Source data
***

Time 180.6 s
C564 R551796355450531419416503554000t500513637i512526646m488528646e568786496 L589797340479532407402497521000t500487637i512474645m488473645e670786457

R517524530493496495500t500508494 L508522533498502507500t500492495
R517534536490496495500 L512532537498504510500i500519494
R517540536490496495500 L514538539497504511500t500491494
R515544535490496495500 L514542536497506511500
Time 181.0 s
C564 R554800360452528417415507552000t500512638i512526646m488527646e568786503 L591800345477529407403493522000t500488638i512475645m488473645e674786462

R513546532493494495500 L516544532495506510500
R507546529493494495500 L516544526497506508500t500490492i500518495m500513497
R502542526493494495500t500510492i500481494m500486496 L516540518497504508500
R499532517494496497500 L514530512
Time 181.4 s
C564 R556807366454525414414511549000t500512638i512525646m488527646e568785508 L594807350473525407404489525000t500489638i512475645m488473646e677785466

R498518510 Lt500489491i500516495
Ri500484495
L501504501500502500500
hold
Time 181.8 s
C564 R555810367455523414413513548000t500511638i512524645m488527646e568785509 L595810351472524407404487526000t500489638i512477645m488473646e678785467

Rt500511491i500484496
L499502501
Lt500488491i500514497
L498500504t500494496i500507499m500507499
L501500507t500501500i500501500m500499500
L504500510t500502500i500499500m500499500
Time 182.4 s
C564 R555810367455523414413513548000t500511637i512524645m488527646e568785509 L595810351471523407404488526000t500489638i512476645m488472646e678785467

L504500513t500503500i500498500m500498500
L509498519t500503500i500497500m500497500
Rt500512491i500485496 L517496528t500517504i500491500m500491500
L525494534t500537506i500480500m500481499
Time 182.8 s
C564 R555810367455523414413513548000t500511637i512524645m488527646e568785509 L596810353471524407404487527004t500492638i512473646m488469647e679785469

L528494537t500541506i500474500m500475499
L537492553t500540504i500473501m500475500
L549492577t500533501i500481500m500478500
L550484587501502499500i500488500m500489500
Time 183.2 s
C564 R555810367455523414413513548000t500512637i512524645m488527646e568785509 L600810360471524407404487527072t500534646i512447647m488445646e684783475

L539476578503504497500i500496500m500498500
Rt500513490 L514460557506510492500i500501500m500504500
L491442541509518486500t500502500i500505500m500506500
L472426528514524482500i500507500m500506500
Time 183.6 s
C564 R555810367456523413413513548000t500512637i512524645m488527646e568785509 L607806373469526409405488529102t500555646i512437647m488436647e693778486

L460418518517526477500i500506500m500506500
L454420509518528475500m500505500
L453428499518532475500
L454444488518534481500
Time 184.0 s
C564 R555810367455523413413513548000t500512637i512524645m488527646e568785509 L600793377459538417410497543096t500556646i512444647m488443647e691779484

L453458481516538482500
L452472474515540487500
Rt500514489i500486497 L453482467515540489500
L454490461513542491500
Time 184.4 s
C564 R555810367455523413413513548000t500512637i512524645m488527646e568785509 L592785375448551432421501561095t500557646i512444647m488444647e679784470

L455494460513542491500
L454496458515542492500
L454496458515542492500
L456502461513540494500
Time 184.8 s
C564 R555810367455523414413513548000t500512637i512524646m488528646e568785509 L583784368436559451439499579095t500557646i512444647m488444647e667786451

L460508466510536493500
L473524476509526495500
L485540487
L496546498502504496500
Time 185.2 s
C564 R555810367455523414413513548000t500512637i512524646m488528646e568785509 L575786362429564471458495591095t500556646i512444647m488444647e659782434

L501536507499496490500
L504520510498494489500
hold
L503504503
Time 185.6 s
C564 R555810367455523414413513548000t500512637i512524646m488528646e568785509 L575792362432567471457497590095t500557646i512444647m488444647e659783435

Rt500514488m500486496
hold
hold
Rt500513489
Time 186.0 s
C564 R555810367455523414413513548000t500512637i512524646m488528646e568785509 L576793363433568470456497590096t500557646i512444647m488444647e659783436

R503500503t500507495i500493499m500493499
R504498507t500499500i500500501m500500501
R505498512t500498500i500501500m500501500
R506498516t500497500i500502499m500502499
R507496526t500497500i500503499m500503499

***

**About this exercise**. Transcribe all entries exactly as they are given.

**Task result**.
Time 180.6 s
C564 R551796355450531419416503554000t500513637i512526646m488528646e568786496 L589797340479532407402497521000t500487637i512474645m488473645e670786457

R517524530493496495500t500508494 L508522533498502507500t500492495
R517534536490496495500 L512532537498504510500i500519494
R517540536490496495500 L514538539497504511500t500491494
R515544535490496495500 L514542536497506511500
Time 181.0 s
C564 R554800360452528417415507552000t500512638i512526646m488527646e568786503 L591800345477529407403493522000t500488638i512475645m488473645e674786462

R513546532493494495500 L516544532495506510500
R507546529493494495500 L516544526497506508500t500490492i500518495m500513497
R502542526493494495500t500510492i500481494m500486496 L516540518497504508500
R499532517494496497500 L514530512
Time 181.4 s
C564 R556807366454525414414511549000t500512638i512525646m488527646e568785508 L594807350473525407404489525000t500489638i512475645m488473646e677785466

R498518510 Lt500489491i500516495
Ri500484495
L501504501500502500500
hold
Time 181.8 s
C564 R555810367455523414413513548000t500511638i512524645m488527646e568785509 L595810351472524407404487526000t500489638i512477645m488473646e678785467

Rt500511491i500484496
L499502501
Lt500488491i500514497
L498500504t500494496i500507499m500507499
L501500507t500501500i500501500m500499500
L504500510t500502500i500499500m500499500
Time 182.4 s
C564 R555810367455523414413513548000t500511637i512524645m488527646e568785509 L595810351471523407404488526000t500489638i512476645m488472646e678785467

L504500513t500503500i500498500m500498500
L509498519t500503500i500497500m500497500
Rt500512491i500485496 L517496528t500517504i500491500m500491500
L525494534t500537506i500480500m500481499
Time 182.8 s
C564 R555810367455523414413513548000t500511637i512524645m488527646e568785509 L596810353471524407404487527004t500492638i512473646m488469647e679785469

L528494537t500541506i500474500m500475499
L537492553t500540504i500473501m500475500
L549492577t500533501i500481500m500478500
L550484587501502499500i500488500m500489500
Time 183.2 s
C564 R555810367455523414413513548000t500512637i512524645m488527646e568785509 L600810360471524407404487527072t500534646i512447647m488445646e684783475

L539476578503504497500i500496500m500498500
Rt500513490 L514460557506510492500i500501500m500504500
L491442541509518486500t500502500i500505500m500506500
L472426528514524482500i500507500m500506500
Time 183.6 s
C564 R555810367456523413413513548000t500512637i512524645m488527646e568785509 L607806373469526409405488529102t500555646i512437647m488436647e693778486

L460418518517526477500i500506500m500506500
L454420509518528475500m500505500
L453428499518532475500
L454444488518534481500
Time 184.0 s
C564 R555810367455523413413513548000t500512637i512524645m488527646e568785509 L600793377459538417410497543096t500556646i512444647m488443647e691779484

L453458481516538482500
L452472474515540487500
Rt500514489i500486497 L453482467515540489500
L454490461513542491500
Time 184.4 s
C564 R555810367455523413413513548000t500512637i512524645m488527646e568785509 L592785375448551432421501561095t500557646i512444647m488444647e679784470

L455494460513542491500
L454496458515542492500
L454496458515542492500
L456502461513540494500
Time 184.8 s
C564 R555810367455523414413513548000t500512637i512524646m488528646e568785509 L583784368436559451439499579095t500557646i512444647m488444647e667786451

L460508466510536493500
L473524476509526495500
L485540487
L496546498502504496500
Time 185.2 s
C564 R555810367455523414413513548000t500512637i512524646m488528646e568785509 L575786362429564471458495591095t500556646i512444647m488444647e659782434

L501536507499496490500
L504520510498494489500
hold
L503504503
Time 185.6 s
C564 R555810367455523414413513548000t500512637i512524646m488528646e568785509 L575792362432567471457497590095t500557646i512444647m488444647e659783435

Rt500514488m500486496
hold
hold
Rt500513489
Time 186.0 s
C564 R555810367455523414413513548000t500512637i512524646m488528646e568785509 L576793363433568470456497590096t500557646i512444647m488444647e659783436

R503500503t500507495i500493499m500493499
R504498507t500499500i500500501m500500501
R505498512t500498500i500501500m500501500
R506498516t500497500i500502499m500502499
R507496526t500497500i500503499m500503499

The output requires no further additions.